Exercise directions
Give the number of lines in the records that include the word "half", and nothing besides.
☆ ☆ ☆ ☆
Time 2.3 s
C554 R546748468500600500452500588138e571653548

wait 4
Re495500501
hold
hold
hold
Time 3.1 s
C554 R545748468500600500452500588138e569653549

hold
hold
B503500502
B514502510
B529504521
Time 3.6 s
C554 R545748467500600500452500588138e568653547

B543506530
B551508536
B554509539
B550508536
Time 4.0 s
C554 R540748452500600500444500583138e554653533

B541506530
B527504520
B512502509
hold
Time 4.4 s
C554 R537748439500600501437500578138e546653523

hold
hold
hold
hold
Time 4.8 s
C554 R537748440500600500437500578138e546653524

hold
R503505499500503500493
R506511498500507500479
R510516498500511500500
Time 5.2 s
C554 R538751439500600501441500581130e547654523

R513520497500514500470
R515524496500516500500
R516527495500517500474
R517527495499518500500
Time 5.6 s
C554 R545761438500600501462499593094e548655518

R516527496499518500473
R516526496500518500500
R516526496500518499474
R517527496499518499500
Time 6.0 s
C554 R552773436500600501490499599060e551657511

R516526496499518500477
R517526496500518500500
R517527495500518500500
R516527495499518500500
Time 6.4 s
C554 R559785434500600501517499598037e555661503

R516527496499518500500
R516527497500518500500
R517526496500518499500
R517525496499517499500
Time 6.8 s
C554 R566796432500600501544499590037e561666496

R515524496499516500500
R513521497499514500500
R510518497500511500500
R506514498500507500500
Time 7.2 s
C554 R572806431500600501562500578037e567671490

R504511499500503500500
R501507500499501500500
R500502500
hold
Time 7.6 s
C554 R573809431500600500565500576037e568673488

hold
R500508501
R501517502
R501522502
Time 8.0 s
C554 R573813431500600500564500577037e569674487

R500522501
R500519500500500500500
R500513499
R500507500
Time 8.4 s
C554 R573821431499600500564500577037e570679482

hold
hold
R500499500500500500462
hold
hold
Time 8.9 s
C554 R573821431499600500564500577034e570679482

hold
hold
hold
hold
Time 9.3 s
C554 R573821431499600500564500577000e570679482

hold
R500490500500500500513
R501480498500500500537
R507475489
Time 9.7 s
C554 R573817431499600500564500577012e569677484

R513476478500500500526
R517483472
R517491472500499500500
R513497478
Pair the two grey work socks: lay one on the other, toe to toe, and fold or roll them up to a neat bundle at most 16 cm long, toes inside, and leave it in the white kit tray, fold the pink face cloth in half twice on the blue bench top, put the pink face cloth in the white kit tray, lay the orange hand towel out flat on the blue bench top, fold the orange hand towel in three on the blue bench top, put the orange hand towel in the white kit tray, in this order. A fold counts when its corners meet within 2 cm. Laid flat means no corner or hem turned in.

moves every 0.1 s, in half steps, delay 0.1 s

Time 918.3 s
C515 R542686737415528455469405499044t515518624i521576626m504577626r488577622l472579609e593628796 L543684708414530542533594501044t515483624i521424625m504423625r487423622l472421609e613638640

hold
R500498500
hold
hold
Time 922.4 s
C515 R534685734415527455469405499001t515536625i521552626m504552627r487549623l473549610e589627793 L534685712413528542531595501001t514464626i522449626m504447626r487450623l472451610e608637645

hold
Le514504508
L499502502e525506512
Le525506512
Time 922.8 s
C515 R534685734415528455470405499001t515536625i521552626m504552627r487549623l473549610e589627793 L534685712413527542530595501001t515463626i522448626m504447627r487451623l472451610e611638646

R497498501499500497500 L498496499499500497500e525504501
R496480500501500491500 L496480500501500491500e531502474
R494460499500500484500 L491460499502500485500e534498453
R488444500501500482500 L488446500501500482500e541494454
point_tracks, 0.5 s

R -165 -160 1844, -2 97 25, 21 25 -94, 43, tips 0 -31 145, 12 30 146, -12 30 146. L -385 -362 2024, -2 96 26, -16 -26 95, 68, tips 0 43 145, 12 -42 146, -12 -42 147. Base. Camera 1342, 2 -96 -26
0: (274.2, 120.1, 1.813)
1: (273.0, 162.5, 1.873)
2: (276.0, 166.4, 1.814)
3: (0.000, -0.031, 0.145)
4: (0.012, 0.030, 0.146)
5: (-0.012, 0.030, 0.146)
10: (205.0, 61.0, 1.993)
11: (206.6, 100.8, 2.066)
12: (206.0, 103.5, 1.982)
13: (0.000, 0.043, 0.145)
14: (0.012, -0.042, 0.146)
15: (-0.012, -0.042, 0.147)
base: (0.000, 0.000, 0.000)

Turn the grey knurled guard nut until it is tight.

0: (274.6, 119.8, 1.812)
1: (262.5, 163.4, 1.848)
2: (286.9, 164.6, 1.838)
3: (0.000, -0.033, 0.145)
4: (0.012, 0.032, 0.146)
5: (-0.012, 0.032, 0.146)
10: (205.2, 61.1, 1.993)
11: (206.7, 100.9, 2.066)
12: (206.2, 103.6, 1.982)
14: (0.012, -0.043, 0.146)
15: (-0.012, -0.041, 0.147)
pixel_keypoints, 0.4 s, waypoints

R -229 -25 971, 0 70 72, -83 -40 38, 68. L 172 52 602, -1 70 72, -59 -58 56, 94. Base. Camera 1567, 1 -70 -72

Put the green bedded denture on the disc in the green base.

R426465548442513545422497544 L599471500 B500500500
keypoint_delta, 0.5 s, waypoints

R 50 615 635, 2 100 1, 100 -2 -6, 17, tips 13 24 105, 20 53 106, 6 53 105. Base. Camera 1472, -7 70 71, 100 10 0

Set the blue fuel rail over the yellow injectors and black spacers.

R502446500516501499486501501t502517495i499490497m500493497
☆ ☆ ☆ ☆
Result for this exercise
2